Evidence of John Ruskin, Tuesday, March 20, 1860

      139. Chairman. I believe you have a general acquaintance with the leading museums, picture galleries, and institutions in this metropolis?—Yes, I know them well.

      And especially the pictures?—Yes.

      I believe you have also taken much interest in the Working Men's College?—Yes, much interest. I have been occupied there as a master for about five years.

      I believe you conduct a class on two days in the week?—On one day of the week only.

      You have given a great deal of gratuitous instruction to the working classes?—Not so much to the working classes as to the class which especially attends the lectures on drawing, but which of course is connected with the working classes, and through which I know something about them.

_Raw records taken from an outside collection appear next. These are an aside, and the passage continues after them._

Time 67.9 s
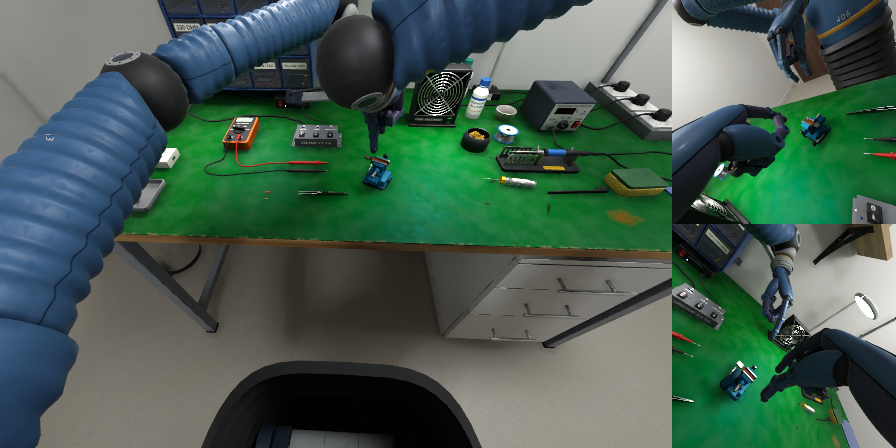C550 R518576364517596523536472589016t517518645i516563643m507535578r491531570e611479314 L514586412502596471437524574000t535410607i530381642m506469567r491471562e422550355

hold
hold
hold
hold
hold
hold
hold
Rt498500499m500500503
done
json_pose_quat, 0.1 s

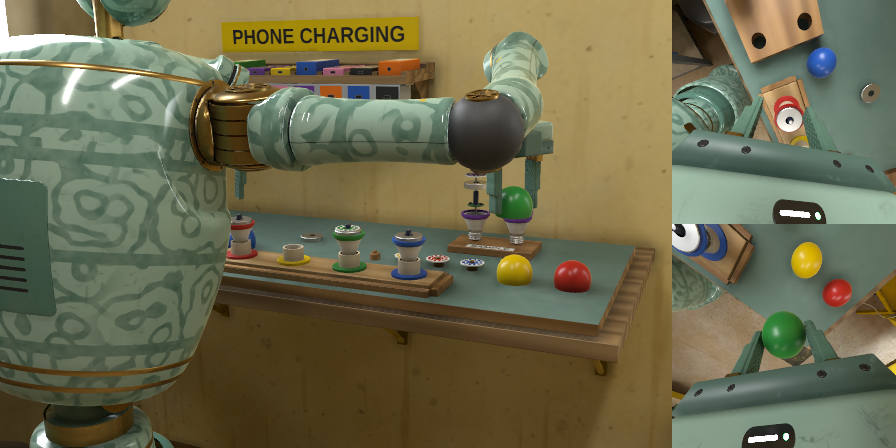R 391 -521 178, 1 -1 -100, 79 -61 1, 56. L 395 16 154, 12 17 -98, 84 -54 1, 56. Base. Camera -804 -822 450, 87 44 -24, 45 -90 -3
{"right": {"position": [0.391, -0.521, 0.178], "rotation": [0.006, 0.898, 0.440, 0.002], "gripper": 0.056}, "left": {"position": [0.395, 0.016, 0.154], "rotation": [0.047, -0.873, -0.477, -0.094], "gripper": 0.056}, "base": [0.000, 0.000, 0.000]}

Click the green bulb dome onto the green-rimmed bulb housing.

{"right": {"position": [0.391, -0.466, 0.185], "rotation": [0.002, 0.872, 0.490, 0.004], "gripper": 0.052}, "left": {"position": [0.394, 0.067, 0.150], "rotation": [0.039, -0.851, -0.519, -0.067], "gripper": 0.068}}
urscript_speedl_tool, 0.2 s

      140. You are probably able to speak with reference to the hours at which it would be most convenient that these institutions should be opened to the working classes, so that they might enjoy them?—At all events, I can form some opinion about it.

      What are the hours which you think would be the most suitable to the working classes, or those to whom you have imparted instruction?—They would, of course, have in general no hours but in the evening.

      Do you think the hours which are now found suitable for mechanics' institutes would be suitable for them, that is, from eight till ten, or from seven till ten at night?—The earlier the better, I should think; that being dependent closely upon the other much more important question, how you can prepare the workmen for taking advantage of these institutions. The question before us, as a nation, is not, I think, what opportunities we shall give to the workmen of instruction, unless we enable them to receive it; and all this is connected closely, in my mind, with the early closing question, and with the more difficult question, issuing out of that, how far you can get the hours of labor regulated, and how far you can get the labor during those hours made not competitive, and not oppressive to the workmen.

      141. Have you found that the instruction which you have been enabled to give to the working classes has produced very good results upon them already? I ought perhaps hardly to speak of my own particular modes of instruction, because their tendency is rather to lead the workman out of his class, and I am privately obliged to impress upon my men who come to the Working Men's College, not to learn in the hope of being anything but working men, but to learn what may be either advantageous for them in their work, or make them happy after their work. In my class, they are especially tempted to think of rising above their own rank, and becoming artists,—becoming something better than workmen, and that effect I particularly dread. I want all efforts for bettering the workmen to be especially directed in this way: supposing that they are to remain in this position forever, that they have not capacity to rise above it, and that they are to work as coal miners, or as iron forgers, staying as they are; how then you may make them happier and wiser?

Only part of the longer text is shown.